As the requirements for WGS analyses are much more challenging than routine WES analyses, running WGS analyses on local infrastructure would interfere with routine diagnostic workflows and, therefore, be inefficient. Using cloud services could provide a solution. However, sequencing data is subject to privacy regulations, so it is very sensitive data to store or analyse with commercial services. Also, the cost of storage and analysis on the cloud runs high.
Mattias Van Heetvelde: “The Tier-2 infrastructure from the VSC allows us the use of significant (temporary) storage and compute resources at no extra cost and ensures our data is handled securely and efficiently. As a safeguard, all patient-derived sequencing data on the VSC infrastructure are pseudonymised, meaning the key to retracing the sequencing data to patient information is not kept on VSC infrastructure.”
Advantages and Potential of Whole-Genome Sequencing in Medical Diagnosis
With WGS, it is possible to conduct more complex analyses, and the diagnostic yield for RED will increase. Also, offering a uniform test (‘one size fits all’) leads to higher efficiency. Now WES is done in the first line, followed by WGS if nothing was found or if patients are ‘half-solved’. If a patient's condition can be explained by changes outside the coding part, it becomes possible to find out with the same test.
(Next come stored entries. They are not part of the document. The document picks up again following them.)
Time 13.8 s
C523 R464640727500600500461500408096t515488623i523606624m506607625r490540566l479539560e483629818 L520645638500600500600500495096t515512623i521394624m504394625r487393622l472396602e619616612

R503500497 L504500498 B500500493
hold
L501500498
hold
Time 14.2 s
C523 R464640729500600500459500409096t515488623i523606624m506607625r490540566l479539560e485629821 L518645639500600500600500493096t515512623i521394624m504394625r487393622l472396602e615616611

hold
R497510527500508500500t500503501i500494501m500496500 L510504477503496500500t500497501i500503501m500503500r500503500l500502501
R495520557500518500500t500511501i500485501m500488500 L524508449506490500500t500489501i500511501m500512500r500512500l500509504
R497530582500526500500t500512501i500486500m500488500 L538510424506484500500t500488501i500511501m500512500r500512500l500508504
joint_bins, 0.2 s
Future of WGS in diagnostic routine
Mattias Van Heetvelde acknowledges that while the integration of WGS into routine medical diagnostics holds promise, it brings significant challenges. One of the primary obstacles is the interpretation of the vast amount of data generated by WGS, especially for non-coding regions of the genome, where much is still unknown. Although there is optimism, as technology advances and more data are gathered, it will take time to build the necessary databases and perform synchronized multi-omics and functional studies to understand these changes.
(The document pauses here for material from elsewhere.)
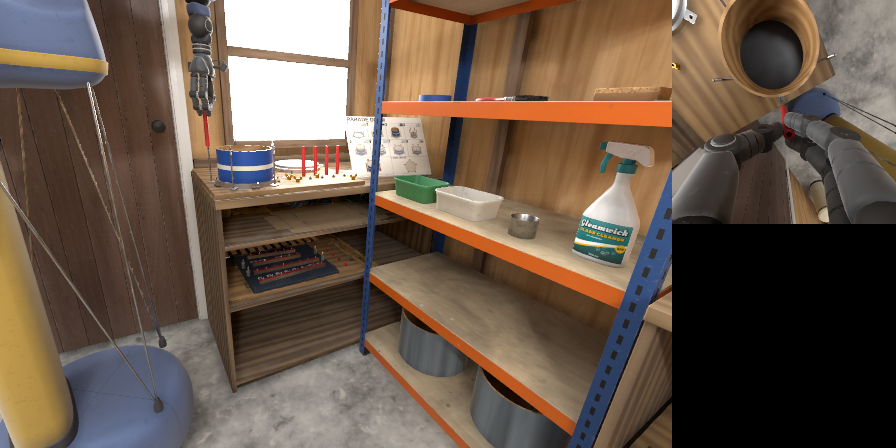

Additionally, infrastructure and storage capacity are significant concerns, as current systems are primarily optimised for WES. Upscaling to accommodate WGS would require substantial investment and careful consideration of data privacy regulations. Researchers, physicians, and informed patients are eager to see WGS implemented in clinical practice, although practical and ethical issues, such as how to handle uncertain findings, need to be considered as it becomes a routine diagnostic tool.
[1] https://beshg.be/workgroups/besolverd
[2] Omics: In biology the word omics refers to the sum of constituents within a cell. The omics sciences share the overarching aim of identifying, describing, and quantifying the biomolecules and molecular processes that contribute to the form and function of cells and tissues. (Source: Brittanica). Example: just like economics is the study of all aspects related to production, consumption and trade, so is genomics the study of all aspects related to the genome.
[3] https://www.debaerelab.com/
[4] https://institute.global/insights/public-services/what-genomic-sequencing-and-why-does-it-matter-future-health
Mattias Van Heetvelde
Dr. Ir. Mattias Van Heetvelde is a postdoctoral researcher and bioinformatician at the Center for Medical Genetics in Ghent. His current work mainly focuses on omics analyses in the context of rare (eye) diseases in the lab of Prof. De Baere. He is a Bioscience Engineer by training and holds a PhD in Health Sciences (2019, Ghent University), in which he researched the attenuation of BRCA1 and BRCA2 expression by small non-coding RNAs and their potential for synthetic lethality.